Cloud computing has been advancing in recent years as a powerful and flexible business computing platform for companies of all sizes, and it is increasingly becoming a platform for the database as well. Companies are seeking to leverage the flexibility of the cloud for their database using resources such as the Top 10 Cloud Hosting report. Databases can experience dramatic load expansions and contractions in very short time periods, making the cloud a logical resource. What’s important to consider from the buyer’s perspective is whether the database has been optimized for a cloud infrastructure or merely an on-premise database sitting in the cloud.
So what is the difference between a database that sits in the cloud versus a cloud database? It is simple: If your database can’t scale horizontally, in a dynamic fashion, you have a database that is sitting in the cloud, not a cloud database. The ability to add additional compute resources (including servers) as the demand on the database increases and to subsequently release those resources when the demand diminishes is what makes a database a cloud database.

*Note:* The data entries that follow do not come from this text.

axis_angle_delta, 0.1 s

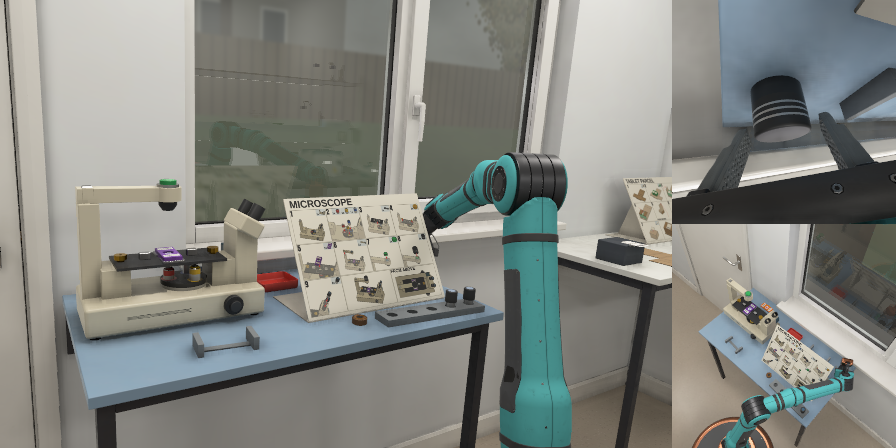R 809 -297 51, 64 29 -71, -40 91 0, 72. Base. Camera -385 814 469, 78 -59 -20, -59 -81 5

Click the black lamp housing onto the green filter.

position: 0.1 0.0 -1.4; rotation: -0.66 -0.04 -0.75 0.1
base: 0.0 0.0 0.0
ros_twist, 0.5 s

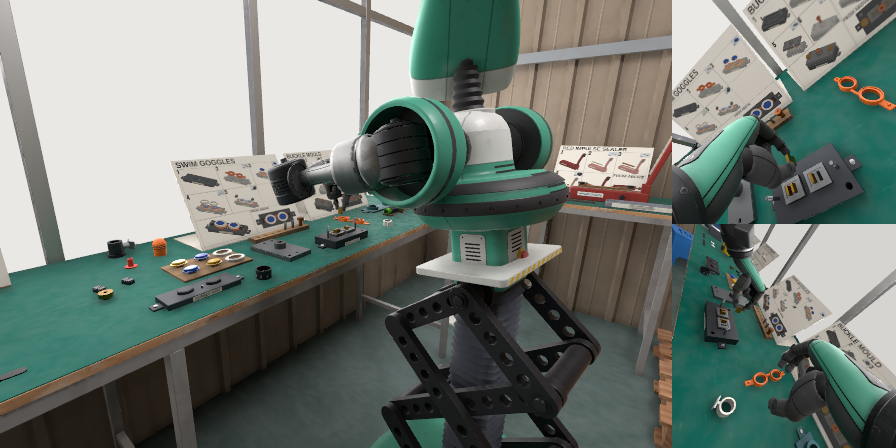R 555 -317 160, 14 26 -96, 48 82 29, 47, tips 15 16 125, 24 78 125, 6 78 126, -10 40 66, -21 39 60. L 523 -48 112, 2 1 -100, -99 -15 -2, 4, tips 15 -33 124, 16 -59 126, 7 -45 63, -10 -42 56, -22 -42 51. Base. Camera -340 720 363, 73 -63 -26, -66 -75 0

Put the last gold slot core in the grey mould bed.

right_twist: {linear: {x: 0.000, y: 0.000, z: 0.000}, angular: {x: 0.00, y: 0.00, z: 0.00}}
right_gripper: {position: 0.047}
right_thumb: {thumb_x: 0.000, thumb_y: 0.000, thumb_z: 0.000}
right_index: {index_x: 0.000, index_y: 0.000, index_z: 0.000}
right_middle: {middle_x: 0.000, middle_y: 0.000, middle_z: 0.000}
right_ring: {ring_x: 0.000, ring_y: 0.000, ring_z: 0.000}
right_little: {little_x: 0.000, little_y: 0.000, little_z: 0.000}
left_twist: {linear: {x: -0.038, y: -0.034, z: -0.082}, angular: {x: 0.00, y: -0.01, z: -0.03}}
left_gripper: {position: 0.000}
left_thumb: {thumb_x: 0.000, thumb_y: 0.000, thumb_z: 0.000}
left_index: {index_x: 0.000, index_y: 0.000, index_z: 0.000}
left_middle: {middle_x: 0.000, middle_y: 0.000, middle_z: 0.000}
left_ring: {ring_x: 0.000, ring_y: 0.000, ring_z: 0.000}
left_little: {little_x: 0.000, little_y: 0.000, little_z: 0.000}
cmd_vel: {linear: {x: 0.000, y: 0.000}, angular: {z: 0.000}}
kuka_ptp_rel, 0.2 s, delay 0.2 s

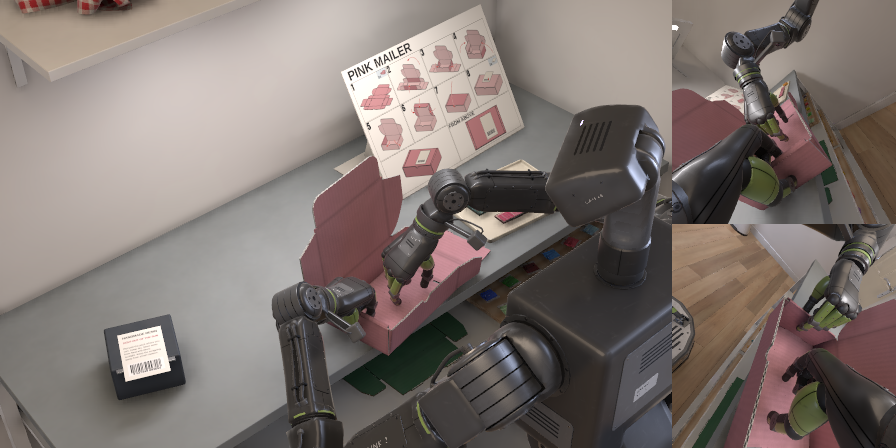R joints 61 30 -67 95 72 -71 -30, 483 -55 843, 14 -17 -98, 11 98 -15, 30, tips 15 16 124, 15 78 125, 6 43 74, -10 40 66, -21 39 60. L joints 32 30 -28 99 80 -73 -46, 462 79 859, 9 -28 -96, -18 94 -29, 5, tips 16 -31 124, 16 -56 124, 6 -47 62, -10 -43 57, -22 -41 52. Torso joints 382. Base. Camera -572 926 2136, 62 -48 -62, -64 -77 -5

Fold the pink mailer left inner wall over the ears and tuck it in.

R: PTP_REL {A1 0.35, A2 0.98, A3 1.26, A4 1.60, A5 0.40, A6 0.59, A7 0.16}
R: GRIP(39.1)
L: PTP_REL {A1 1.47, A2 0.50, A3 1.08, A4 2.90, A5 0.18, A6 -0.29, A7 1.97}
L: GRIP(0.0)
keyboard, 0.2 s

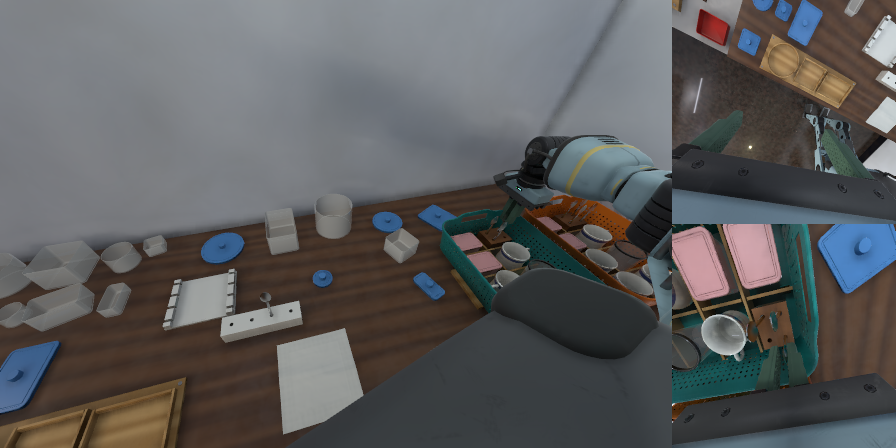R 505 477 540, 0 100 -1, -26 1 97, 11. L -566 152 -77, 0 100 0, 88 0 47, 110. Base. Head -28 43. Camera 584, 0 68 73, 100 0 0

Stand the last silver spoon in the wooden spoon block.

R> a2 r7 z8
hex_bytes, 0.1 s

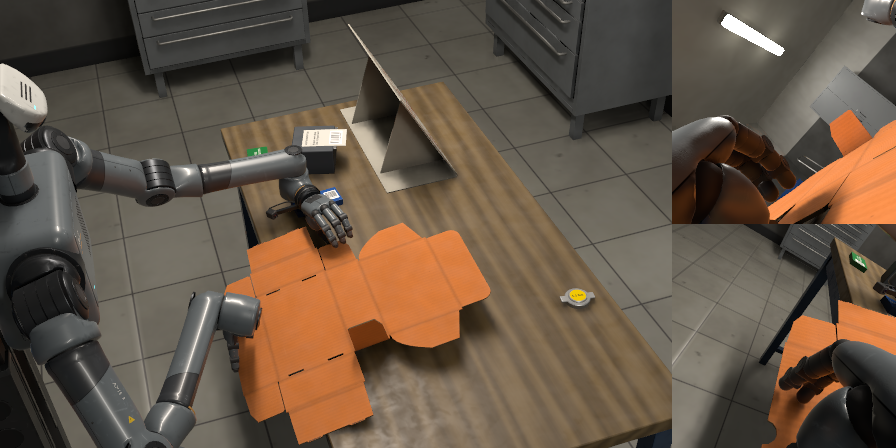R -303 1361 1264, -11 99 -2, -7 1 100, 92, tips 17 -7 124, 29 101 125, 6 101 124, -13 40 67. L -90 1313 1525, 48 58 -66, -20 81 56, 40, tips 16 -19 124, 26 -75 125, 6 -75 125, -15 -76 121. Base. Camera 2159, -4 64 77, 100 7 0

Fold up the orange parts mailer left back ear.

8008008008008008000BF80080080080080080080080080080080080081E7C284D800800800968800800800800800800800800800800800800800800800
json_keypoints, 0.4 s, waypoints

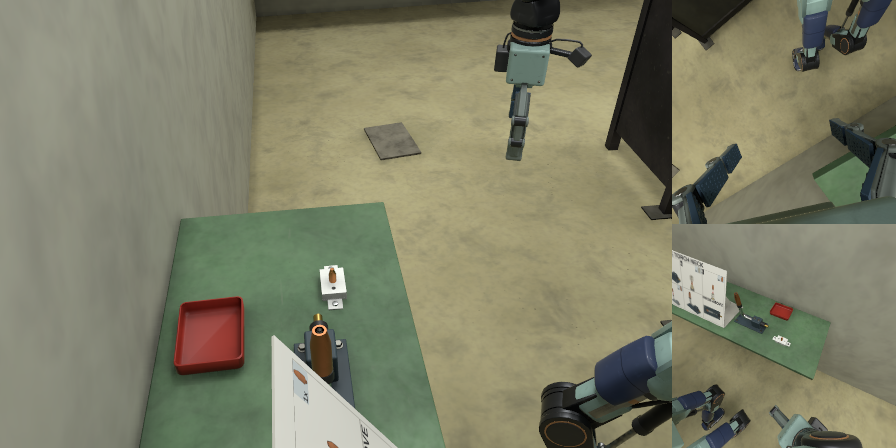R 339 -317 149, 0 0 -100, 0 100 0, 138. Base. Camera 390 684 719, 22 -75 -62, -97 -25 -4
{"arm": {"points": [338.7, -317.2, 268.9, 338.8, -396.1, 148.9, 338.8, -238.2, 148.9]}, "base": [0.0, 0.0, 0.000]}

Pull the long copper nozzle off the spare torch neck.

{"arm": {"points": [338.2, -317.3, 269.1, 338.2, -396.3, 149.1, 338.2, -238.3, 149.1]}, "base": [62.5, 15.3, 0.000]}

So what does this mean for relational databases? Relational databases are the most commonly used data store for Web and IT applications. In fact, all relevant data indicates their usage is on the rise. The decades of R&D that have gone into relational database technology have centered on the ability to scale vertically and not scale horizontally. Many argue that relational databases are not a match for the cloud because they are built on a model where the entire database resides on a single host. This would suggest that as more enterprises pursue cloud computing, the use of relational databases would shrink. That’s not been the case.
We are now seeing a new class of databases that are part of a database revolution around cloud computing. Specific examples include NoSQL solutions such as MongoDB and Hadoop. These databases are built from the ground up to scale horizontally. They are a complete departure from the relational model. There is certainly room for NoSQL solutions where data ingestion and storage volumes are extremely large. However, in addition to this database revolution that is NoSQL, there is a database evolution also taking place. Traditional relational database are adding features that enable them to scale horizontally in dynamic fashion. As is often the case in the technology industry, I believe that the evolutionary approach will be more prevalent than the revolutionary approach. More specifically, we are going to see far more evolved relational databases deployed in the cloud than NoSQL solutions.
Let’s look at the top benefits you should be realizing from a relational database that is truly optimized for a cloud infrastructure:
With a cloud database optimized to take advantage automatically of the additional resources when needed, companies can ride out dramatic fluctuations in processing demand without a drop in quality of service or an emergency for the database administrator. Further, companies don’t have to maintain expensive hardware full-time just to accommodate periodic spikes in traffic.
Cloud database pricing runs the gamut: from free versions to pay-as-go to monthly subscriptions. IT budgets these days are tight and need to take costs into account. The traditional database licensing model, which most large database vendors use, prohibits users from fully taking advantage of running a database in the cloud.
A large upfront licensing fee coupled with a hefty annual maintenance fee and periodic audits does not fit well with the cloud paradigm. Cloud computing brings the promise of a pay as you go and pay for what you use model. Many database licensing models do not allow for this. Hence, their business terms makes them cloud unfriendly.
The cloud is supposed to make things easier, and help more individuals in the enterprise take control of their applications. Tasks like starting up a new database cluster and configuring it for load balancing used to be the domain of the database administrator (DBA).
Cloud databases can feature tools that make setting up and managing the databases easier for a wider range of individuals within an organization. As a result, organizations do not need to spend as much time fine-tuning their database and can focus on other matters.
For most database vendors, the cloud has only meant a new delivery channel for the standard on-premise version of their products. That poses significant challenges and risks for end users trying to take advantage of cloud computing – many are unable to benefit from the real utility of the cloud because of limitations of the underlying database. But when built and optimized for a cloud deployment, a cloud database provides on-demand scalability and elasticity. In addition, a cloud database will limit users cost to what they actually use.
Postgres Plus Cloud Database for example, an enterprise-class database can be used to handle large workloads, has been optimized to take advantage what the cloud promises. It provides on-demand horizontal scaling, easy provisioning and is optimized take advantage of each unique cloud environment it is deployed in. An example of such an optimization is using Amazon’s snapshotting technology for lighting fast backups when deployed in the Amazon Web Services environment. When considering a cloud database, look for a solution that delivers the benefits of the cloud, not just a database in the cloud.